Она сидела неподвижно и во все глаза смотрела на меня. Помолчав, вдруг сказала:
— Вы даже не спросили, кто я такая.
— Ничего. Сначала родишь, потом назначим свидание.
— А если скажу, кто я, вы еще раз не позвоните в больницу?
— Я… Этому бюрократу? Плохо вы меня знаете…
— Наверное, потому-то и собиралась в вас стрелять. А теперь вот прошу о помощи. Я политическая, понимаете. И вы правы — положение у меня особое: рожу, покормлю ребенка и опять туда.
— Етит-татарай… — вырвалось у меня. Вот когда я перепугался! Да знай я такое, и пальцем не шевельнул бы. Но теперь, когда я разыграл всемогущего, отступать было неловко. Это не в моих привычках. Господи, только бы никто не сунулся в кабинет и не увидел ее. Вот чертова зараза! Собиралась стрелять в меня… Не успел я это подумать, как открылась дверь.
— Обедать пойдешь? — заглянул Томкус. И вдруг уставился на посетительницу. Их взгляды словно слиплись. Томкус отступил, захлопнул дверь и, как мне показалось, слишком громко протопал по лестнице.
— Вы устали, — почему-то сказал я моей посетительнице. — Ну, постреляли, а теперь собирайте трофеи…

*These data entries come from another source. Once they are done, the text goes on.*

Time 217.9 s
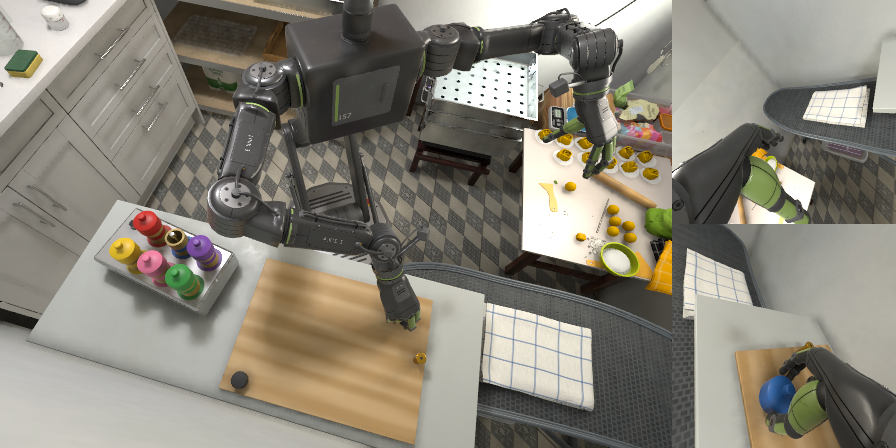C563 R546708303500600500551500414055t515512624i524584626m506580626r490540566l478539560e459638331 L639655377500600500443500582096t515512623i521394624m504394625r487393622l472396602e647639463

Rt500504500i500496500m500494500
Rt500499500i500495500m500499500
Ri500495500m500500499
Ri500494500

Она молча положила на стол бумагу, где черным по белому, как на страшном суде:
«Заключенная Домицеле Анелевна Шкемайте временно освобождается из лагеря по делам деторождения, из-за слабого здоровья».
Точка. Печать. И все необходимые бумажки для соответствующих органов.

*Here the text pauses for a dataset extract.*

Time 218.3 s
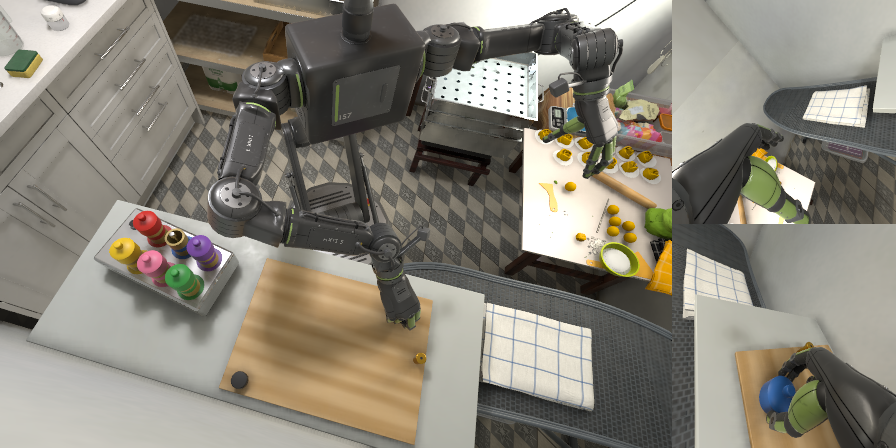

— А в других, нужных местах была?
— Нет.
— Пойдешь?
— Обязательно.
— Ну, всего доброго. И катись, пока не передумал. Если что — звони. Мы врача снова накачаем. Чтобы испытывал к комсомолу уважение, разумеется.
— Вас и так все уважают.
— Что ж, есть за что.
— А что тут делает этот человек?
— Кто? Томкус?
Она кивнула.
— Работает. А вы что, знаете его?
— Нет, так просто.
Я пошел провожать, желая как можно скорее избавиться от такой гостьи, но словно нарочно к двери подъехал знакомый шофер. Он и подвез нас до больницы.

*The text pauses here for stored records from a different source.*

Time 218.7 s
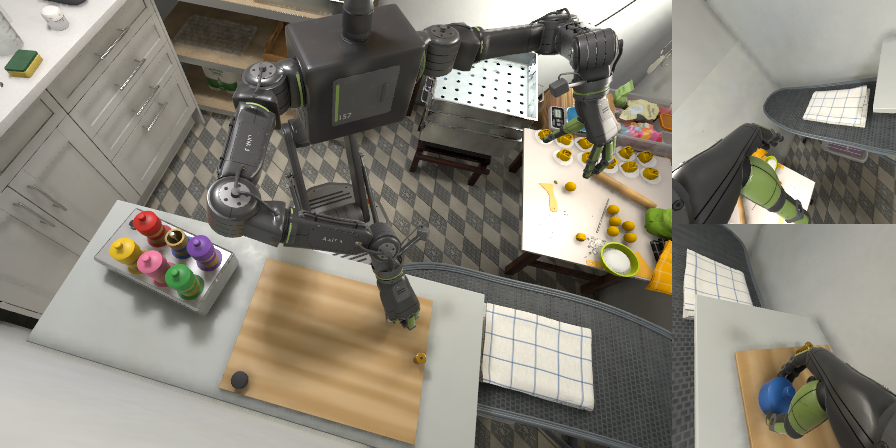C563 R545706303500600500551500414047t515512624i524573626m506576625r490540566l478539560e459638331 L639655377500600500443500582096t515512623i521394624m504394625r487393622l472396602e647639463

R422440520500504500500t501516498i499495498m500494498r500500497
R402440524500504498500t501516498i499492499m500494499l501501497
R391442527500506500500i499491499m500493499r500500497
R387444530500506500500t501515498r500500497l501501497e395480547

Увидев «эмку», главврач выслал навстречу сестру.
— А я думала, что комсомол — это что-то среднее между милицией и энкаведе, — сказала мне Домицеле на прощанье.
— Придется передумывать, — рассмеялся я и снова, непонятно почему, сказал: — Как родите, сообщите, кого на свет произвели. И бывайте…
Я не лицемерил. Было приятно, что отделался от такой особы и, как бы там ни было, все же помог человеку, Через двадцать лет ее сын будет секретарем какой-нибудь комсомольской организации и не мстить станет, а благодарить будет такого мушкетера, как я.
После обеда Томкус на работу не явился. Как раз тогда, когда я решил мирно расспросить его о бритоголовом, он исчез. Не пришел и на следующий день. Появился только на третий, бледный и измученный.
— Болел, — бросил он коротко в кабинете Ближи, а потом как-то испуганно спросил: — Может, кто-нибудь разыскивал меня?
Мы верили каждому на слово, а на шкафчике, в котором висели ключи от кабинетов, лежала книга регистрации прихода на работу с девизом: «Честность — самая совершенная отмычка!»
Но вскоре пришлось эту надпись убрать…»
У Альгиса до ломоты закоченели ноги. Резиновые подметки прямо-таки притягивали холод. Надо было что-то предпринимать. Он встал, принялся шарить по корзинкам, кадкам и другим Шкеминым тайникам. Хотел было обмотать сапоги мешками, но, наткнувшись на мешок с гусиными перьями, передумал: разулся, растер одеревеневшие ступни спиртом, устлал сапоги пухом и снова обулся. Ноги горели.
«Ну, теперь можно терпеть», — улыбнулся про себя Альгис и снова стал разминаться.
В морозном воздухе было слышно, как за толстыми бревнами в хлевах мычит скотина, каркают на дальних ветлах голодные вороны, как шуршит по крыше снег. Люди попрятались от стужи. Из труб вились дымки, донося запахи жареного. Солнце уходило за горизонт. Небо стало глубоким, фиолетово-синим, по краям густо-багряной закатной короны неподвижно стояли жидкие перистые облачка. «Будет зверски холодно», — подумал Альгис и почувствовал озноб. Пришибленные стужей, перестали скрестись мыши. Замерли короеды. Где-то поблизости, казалось — над самым ухом, раздался пушечный звук треснувшего бревна.
Альгис решил походить: после каждого шага — двадцать приседаний. Следы, остающиеся в пыли, пустые веревки, откуда он снял мешки, чтобы постлать на доски, — ничто больше не тревожило. Его донимал холод.